1. Augment whatever else you are doing with acupuncture and traditional chinese medicine - you can and should start the acupuncture a month or so before your egg retrieval or IUI because acupuncture is a treatment that is gentle and has a lag effect.

2. Remember: it only takes ONE good egg to create a healthy baby.

3. And I totally agree with the advice to do your research and be your own best pushy but polite advocate.
Anonymous
Great comments!

I'd like to add that in my case I just placed less pressure since we only have one chance- I really was so wound up with ART before this and figured- oh well- we tried- and ti worked- and it was only ONE good egg that we have DS..
Anonymous
I have just had two failed cycles and I am getting nervous. Our insurance pays for nothing. Even our meds are not covered. So I'm not sure if I can do more than just one more cycle.

Can I ask you ladies where you had your successful IVF treatments at?

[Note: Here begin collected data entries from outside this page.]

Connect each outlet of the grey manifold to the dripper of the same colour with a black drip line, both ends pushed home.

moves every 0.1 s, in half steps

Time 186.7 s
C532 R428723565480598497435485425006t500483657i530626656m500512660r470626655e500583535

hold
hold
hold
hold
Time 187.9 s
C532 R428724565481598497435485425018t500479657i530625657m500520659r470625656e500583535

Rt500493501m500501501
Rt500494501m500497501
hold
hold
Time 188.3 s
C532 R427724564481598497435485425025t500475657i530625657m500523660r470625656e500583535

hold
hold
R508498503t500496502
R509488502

Congratulatons to all who had success btw.
Anonymous
Went to several diff clinics then had success at Shady Grove...they may not be as warm and fuzzy, but their results are good...
Anonymous
My 1st IVF (age 37.5) was a success at Shady Grove and I am doing my 2nd in Feb. Good Luck everyone!
Anonymous
Shady Grove as well.
Pregnant at 32 and hoping to be again at 34.
Anonymous
Dominion Fertility here.
Anonymous
Good luck and baby dust to all. Please look at the cdc site the the OP suggested.....it's helping me realize that i need another clinic
Anonymous
May I ask which doctor you saw if you went to Shady Grove?

I'm at SG right now also.
Anonymous
SG success here (1 egg)- Dr. Greenhouse.. recommended by my OB too and washingtonian top doctors..
Anonymous
Just a note that the statistics don't always tell the whole story, as there are many clinics who won't accept patients who might "drag down" their stats. If yours is a pretty straightforward case (and you're young), then you're probably fine. But if you have any unusual issues, you need to be a little more careful.
Anonymous
SG isn't like this (at least not my experience)- I had borderline FSH, 1st baby was IUI, 4 m/c.. when i went there i had 2 failed iuis and had 2 more before going to ivf (at age 40) - my first ivf was canceled (a fluke reaction from my body) and i got some breaks with the 2nd ivf (and final try- $$$, emotional etc.) - I was a poor responder and low egg producer (at most 3).